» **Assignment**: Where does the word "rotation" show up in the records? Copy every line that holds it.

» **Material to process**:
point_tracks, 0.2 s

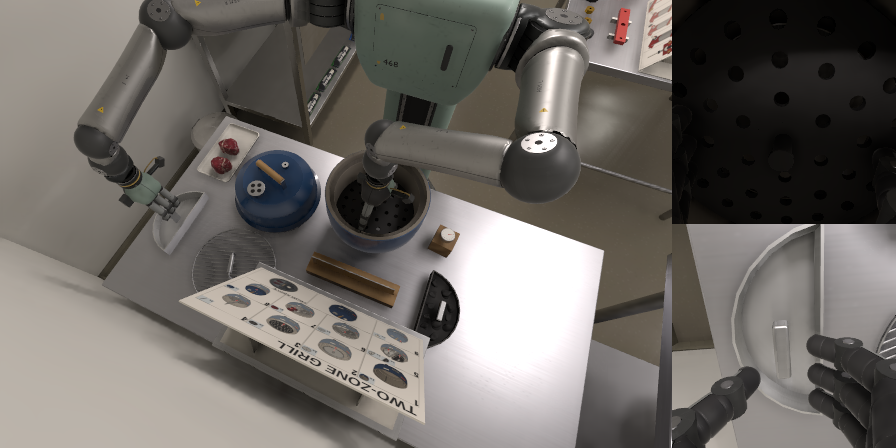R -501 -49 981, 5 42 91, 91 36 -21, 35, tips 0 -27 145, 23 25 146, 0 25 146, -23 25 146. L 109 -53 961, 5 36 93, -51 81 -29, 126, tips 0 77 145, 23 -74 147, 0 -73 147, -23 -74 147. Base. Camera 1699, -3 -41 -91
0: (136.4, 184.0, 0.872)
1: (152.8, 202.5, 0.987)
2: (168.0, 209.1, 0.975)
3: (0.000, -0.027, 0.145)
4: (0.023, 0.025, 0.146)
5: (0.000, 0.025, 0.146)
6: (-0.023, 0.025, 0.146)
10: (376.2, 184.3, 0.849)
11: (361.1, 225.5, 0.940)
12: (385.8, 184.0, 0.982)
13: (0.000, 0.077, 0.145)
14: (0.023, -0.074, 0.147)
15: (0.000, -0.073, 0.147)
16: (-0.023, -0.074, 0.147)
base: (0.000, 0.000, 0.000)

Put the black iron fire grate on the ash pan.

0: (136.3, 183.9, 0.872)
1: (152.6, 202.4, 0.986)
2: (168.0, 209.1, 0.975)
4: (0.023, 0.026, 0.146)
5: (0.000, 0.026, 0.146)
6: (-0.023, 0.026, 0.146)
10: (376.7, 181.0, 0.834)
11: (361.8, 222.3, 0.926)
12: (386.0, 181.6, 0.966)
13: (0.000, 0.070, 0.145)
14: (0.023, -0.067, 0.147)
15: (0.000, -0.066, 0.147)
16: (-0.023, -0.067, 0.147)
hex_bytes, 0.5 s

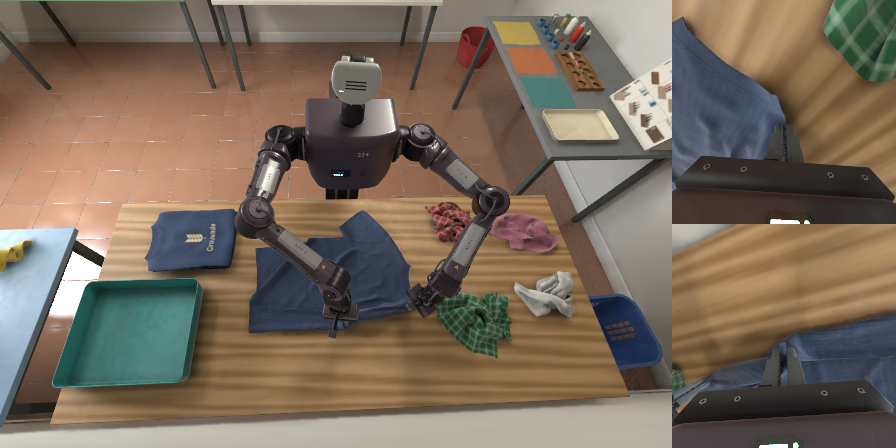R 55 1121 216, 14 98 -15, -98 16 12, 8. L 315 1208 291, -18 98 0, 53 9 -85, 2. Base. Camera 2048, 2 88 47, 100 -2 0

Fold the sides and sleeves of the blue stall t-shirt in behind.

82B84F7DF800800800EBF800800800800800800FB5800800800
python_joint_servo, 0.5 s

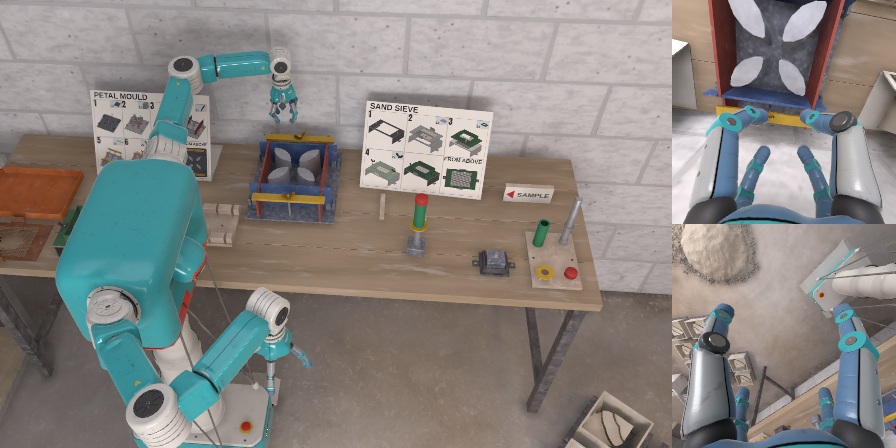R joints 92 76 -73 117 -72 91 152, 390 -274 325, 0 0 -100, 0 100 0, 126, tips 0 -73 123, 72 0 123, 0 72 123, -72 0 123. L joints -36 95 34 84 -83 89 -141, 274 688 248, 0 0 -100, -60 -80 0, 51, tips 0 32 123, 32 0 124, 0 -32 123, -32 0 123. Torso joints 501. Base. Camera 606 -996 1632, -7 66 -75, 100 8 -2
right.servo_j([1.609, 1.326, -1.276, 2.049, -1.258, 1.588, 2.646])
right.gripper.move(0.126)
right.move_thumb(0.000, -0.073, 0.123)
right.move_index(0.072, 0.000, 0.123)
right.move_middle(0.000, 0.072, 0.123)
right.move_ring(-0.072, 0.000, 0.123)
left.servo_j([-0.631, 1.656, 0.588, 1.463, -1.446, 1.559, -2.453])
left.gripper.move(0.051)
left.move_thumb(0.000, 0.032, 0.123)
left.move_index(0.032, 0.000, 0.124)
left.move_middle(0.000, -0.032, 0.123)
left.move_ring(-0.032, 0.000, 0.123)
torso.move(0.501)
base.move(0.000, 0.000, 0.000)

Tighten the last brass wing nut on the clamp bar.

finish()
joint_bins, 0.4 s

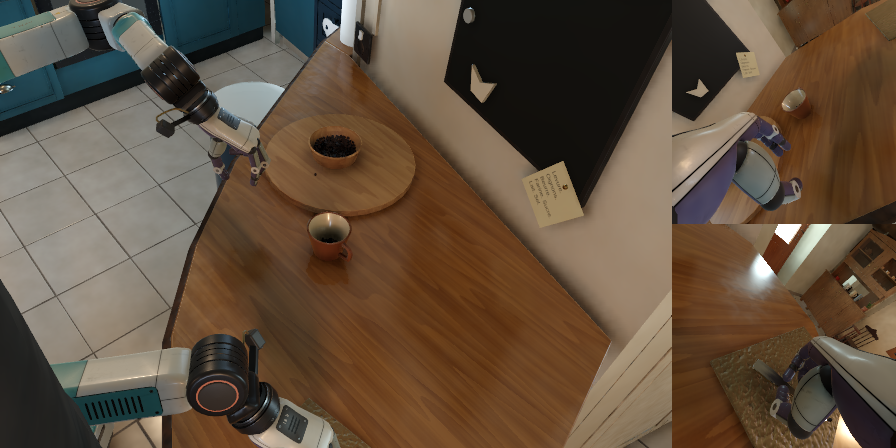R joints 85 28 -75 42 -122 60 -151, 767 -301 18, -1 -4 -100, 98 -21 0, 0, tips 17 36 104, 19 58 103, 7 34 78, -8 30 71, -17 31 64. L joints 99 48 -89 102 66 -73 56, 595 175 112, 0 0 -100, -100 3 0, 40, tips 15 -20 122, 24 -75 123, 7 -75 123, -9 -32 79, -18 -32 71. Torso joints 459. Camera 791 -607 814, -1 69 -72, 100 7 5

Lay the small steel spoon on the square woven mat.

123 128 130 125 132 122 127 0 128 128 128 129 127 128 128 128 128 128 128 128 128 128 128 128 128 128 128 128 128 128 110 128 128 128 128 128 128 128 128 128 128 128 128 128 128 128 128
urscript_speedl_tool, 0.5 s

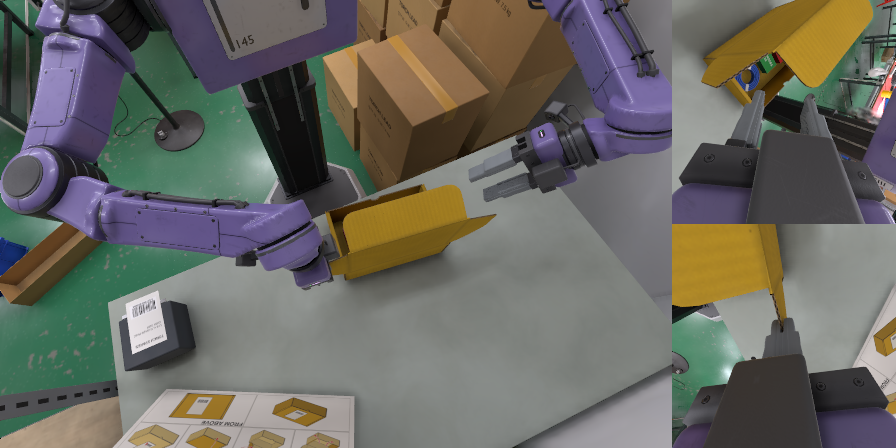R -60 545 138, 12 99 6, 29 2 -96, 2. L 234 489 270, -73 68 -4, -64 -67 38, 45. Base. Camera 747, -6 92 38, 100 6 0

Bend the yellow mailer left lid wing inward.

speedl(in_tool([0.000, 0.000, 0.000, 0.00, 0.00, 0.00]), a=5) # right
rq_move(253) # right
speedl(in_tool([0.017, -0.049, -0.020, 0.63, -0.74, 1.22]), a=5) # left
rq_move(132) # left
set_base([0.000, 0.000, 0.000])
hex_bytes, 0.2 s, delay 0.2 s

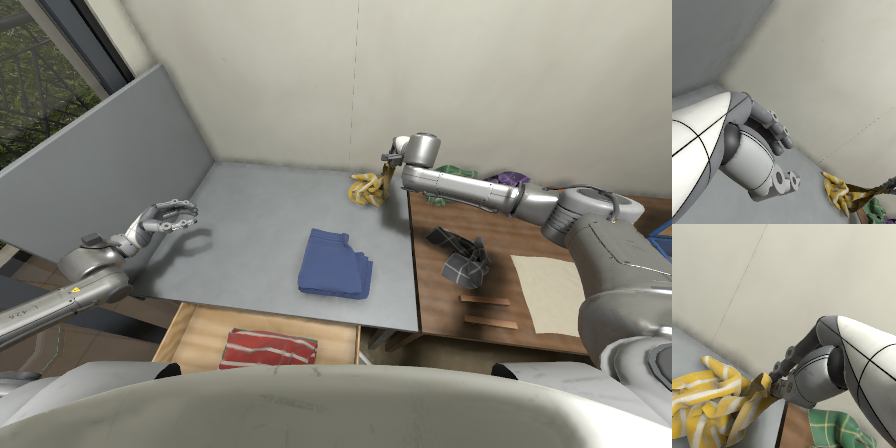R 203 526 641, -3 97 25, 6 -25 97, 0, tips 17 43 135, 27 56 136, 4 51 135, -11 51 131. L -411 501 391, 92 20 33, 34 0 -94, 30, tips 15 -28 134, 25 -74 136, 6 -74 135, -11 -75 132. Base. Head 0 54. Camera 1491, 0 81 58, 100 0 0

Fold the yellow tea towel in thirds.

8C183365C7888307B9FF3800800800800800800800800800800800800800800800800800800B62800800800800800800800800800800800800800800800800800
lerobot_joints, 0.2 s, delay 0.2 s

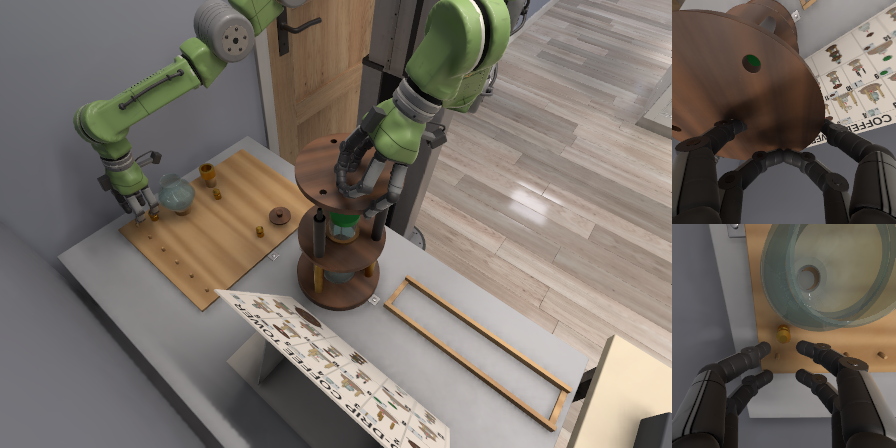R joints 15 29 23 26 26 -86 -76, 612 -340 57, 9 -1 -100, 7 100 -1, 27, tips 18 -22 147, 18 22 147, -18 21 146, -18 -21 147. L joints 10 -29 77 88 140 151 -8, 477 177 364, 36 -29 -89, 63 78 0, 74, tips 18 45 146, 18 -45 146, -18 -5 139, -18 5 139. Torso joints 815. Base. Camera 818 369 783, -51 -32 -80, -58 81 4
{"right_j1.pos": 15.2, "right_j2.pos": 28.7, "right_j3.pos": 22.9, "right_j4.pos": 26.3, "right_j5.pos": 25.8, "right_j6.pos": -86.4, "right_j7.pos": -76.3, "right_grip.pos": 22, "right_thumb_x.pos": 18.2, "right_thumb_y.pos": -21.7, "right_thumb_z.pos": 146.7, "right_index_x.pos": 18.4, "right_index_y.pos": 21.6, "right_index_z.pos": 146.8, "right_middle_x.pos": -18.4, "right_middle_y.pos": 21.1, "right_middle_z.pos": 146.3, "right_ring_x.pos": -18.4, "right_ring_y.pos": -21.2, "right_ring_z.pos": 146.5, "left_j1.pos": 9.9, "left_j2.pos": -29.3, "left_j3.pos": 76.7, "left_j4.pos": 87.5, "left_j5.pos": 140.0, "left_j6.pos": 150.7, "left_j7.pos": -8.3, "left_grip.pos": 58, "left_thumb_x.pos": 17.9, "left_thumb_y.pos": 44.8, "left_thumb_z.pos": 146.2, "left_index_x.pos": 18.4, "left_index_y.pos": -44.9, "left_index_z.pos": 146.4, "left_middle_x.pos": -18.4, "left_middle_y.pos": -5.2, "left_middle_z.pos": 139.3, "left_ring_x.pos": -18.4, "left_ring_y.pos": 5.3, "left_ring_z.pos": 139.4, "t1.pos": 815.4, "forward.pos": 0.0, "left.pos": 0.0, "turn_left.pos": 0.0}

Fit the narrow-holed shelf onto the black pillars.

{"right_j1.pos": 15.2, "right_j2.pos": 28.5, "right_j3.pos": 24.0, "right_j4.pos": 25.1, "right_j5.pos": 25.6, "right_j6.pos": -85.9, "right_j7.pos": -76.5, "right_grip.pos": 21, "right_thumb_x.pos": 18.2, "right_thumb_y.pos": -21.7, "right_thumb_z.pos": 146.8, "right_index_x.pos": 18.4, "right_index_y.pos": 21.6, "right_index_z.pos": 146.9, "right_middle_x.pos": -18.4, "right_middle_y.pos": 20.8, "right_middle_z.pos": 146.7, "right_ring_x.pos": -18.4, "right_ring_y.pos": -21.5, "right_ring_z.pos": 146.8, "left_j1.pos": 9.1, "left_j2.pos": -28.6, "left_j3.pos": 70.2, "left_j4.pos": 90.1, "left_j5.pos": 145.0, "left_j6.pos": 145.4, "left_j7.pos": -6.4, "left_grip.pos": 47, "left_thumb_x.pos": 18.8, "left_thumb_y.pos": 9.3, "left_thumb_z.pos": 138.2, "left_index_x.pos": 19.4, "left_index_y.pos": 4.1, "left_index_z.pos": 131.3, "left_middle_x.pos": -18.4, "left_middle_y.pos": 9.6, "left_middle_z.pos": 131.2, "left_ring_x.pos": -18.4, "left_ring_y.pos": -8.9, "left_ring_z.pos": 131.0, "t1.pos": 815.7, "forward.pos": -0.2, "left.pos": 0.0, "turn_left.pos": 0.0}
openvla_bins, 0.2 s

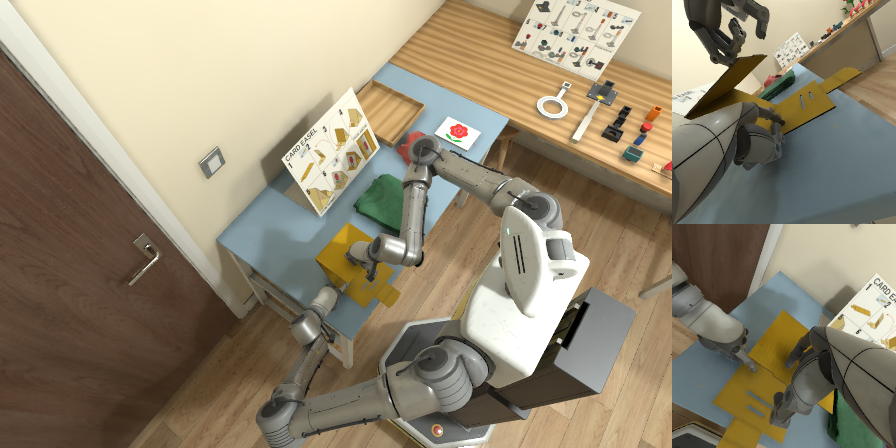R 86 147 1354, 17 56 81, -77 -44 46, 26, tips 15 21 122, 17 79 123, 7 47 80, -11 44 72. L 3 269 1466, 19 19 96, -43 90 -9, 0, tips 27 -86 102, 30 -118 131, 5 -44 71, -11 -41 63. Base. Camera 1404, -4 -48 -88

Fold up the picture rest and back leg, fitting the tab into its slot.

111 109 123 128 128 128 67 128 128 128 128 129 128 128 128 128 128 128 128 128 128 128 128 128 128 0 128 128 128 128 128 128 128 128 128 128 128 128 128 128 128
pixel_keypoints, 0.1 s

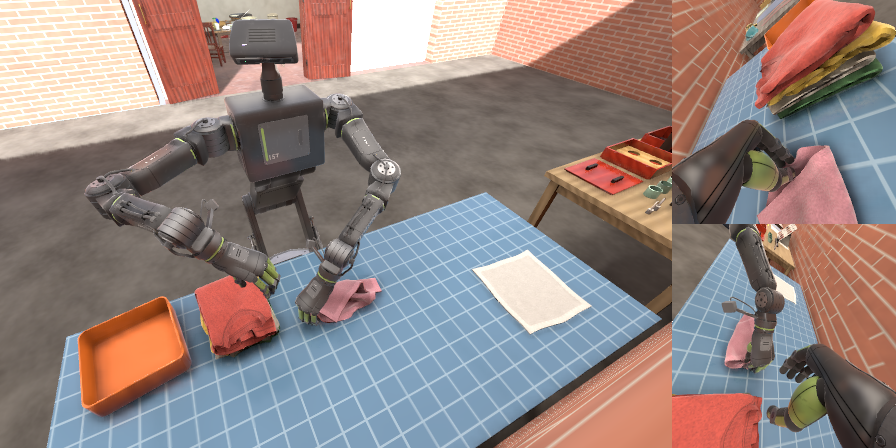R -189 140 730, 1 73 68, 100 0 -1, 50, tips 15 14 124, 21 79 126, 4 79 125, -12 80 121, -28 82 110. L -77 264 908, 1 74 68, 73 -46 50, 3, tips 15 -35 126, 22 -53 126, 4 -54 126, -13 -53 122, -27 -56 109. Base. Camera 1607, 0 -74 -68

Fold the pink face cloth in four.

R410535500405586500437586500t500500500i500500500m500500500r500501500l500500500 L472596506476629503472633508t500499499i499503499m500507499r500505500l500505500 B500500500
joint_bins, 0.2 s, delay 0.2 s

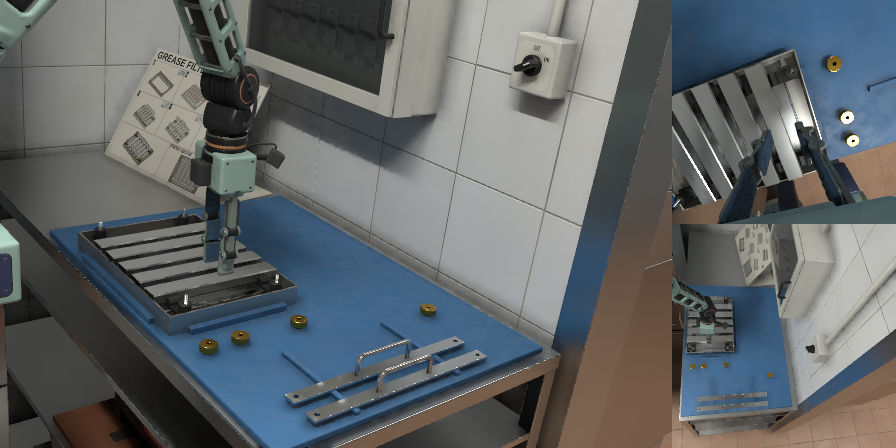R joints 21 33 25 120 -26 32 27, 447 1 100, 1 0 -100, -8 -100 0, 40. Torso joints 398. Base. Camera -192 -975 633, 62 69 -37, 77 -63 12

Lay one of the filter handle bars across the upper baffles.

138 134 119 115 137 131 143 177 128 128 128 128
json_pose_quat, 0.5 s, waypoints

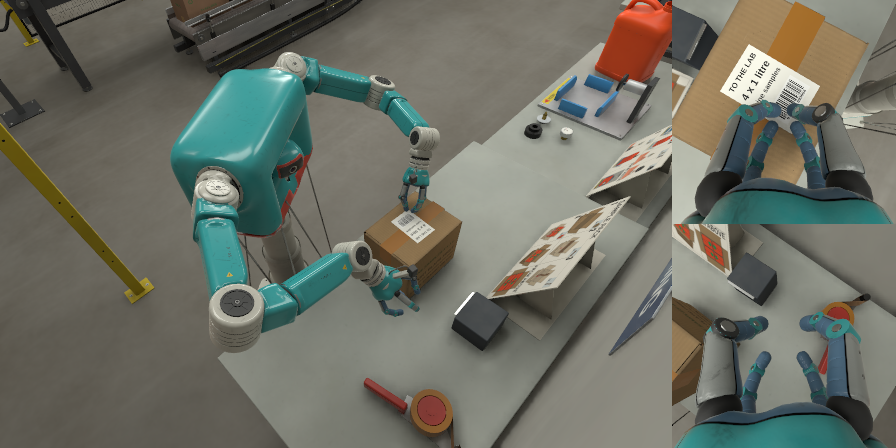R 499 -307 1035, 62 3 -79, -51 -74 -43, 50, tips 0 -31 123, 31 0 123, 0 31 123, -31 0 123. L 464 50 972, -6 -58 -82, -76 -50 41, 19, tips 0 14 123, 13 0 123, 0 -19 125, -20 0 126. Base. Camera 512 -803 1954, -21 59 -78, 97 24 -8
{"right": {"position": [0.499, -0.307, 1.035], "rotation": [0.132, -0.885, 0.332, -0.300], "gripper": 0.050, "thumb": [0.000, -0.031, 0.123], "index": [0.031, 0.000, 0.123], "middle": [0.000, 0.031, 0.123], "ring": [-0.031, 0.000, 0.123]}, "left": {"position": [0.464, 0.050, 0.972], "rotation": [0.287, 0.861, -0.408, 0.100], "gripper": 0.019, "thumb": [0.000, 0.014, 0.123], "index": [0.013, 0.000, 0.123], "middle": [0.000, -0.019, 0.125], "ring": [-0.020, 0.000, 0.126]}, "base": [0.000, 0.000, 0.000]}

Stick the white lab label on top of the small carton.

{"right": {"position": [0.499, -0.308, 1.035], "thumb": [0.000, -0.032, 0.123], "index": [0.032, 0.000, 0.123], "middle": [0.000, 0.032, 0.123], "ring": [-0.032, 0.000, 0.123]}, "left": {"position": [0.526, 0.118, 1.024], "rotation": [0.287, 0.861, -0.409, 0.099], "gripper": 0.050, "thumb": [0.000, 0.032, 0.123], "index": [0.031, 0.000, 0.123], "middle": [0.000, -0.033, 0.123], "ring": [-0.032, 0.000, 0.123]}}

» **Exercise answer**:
{"right": {"position": [0.499, -0.307, 1.035], "rotation": [0.132, -0.885, 0.332, -0.300], "gripper": 0.050, "thumb": [0.000, -0.031, 0.123], "index": [0.031, 0.000, 0.123], "middle": [0.000, 0.031, 0.123], "ring": [-0.031, 0.000, 0.123]}, "left": {"position": [0.464, 0.050, 0.972], "rotation": [0.287, 0.861, -0.408, 0.100], "gripper": 0.019, "thumb": [0.000, 0.014, 0.123], "index": [0.013, 0.000, 0.123], "middle": [0.000, -0.019, 0.125], "ring": [-0.020, 0.000, 0.126]}, "base": [0.000, 0.000, 0.000]}
{"right": {"position": [0.499, -0.308, 1.035], "thumb": [0.000, -0.032, 0.123], "index": [0.032, 0.000, 0.123], "middle": [0.000, 0.032, 0.123], "ring": [-0.032, 0.000, 0.123]}, "left": {"position": [0.526, 0.118, 1.024], "rotation": [0.287, 0.861, -0.409, 0.099], "gripper": 0.050, "thumb": [0.000, 0.032, 0.123], "index": [0.031, 0.000, 0.123], "middle": [0.000, -0.033, 0.123], "ring": [-0.032, 0.000, 0.123]}}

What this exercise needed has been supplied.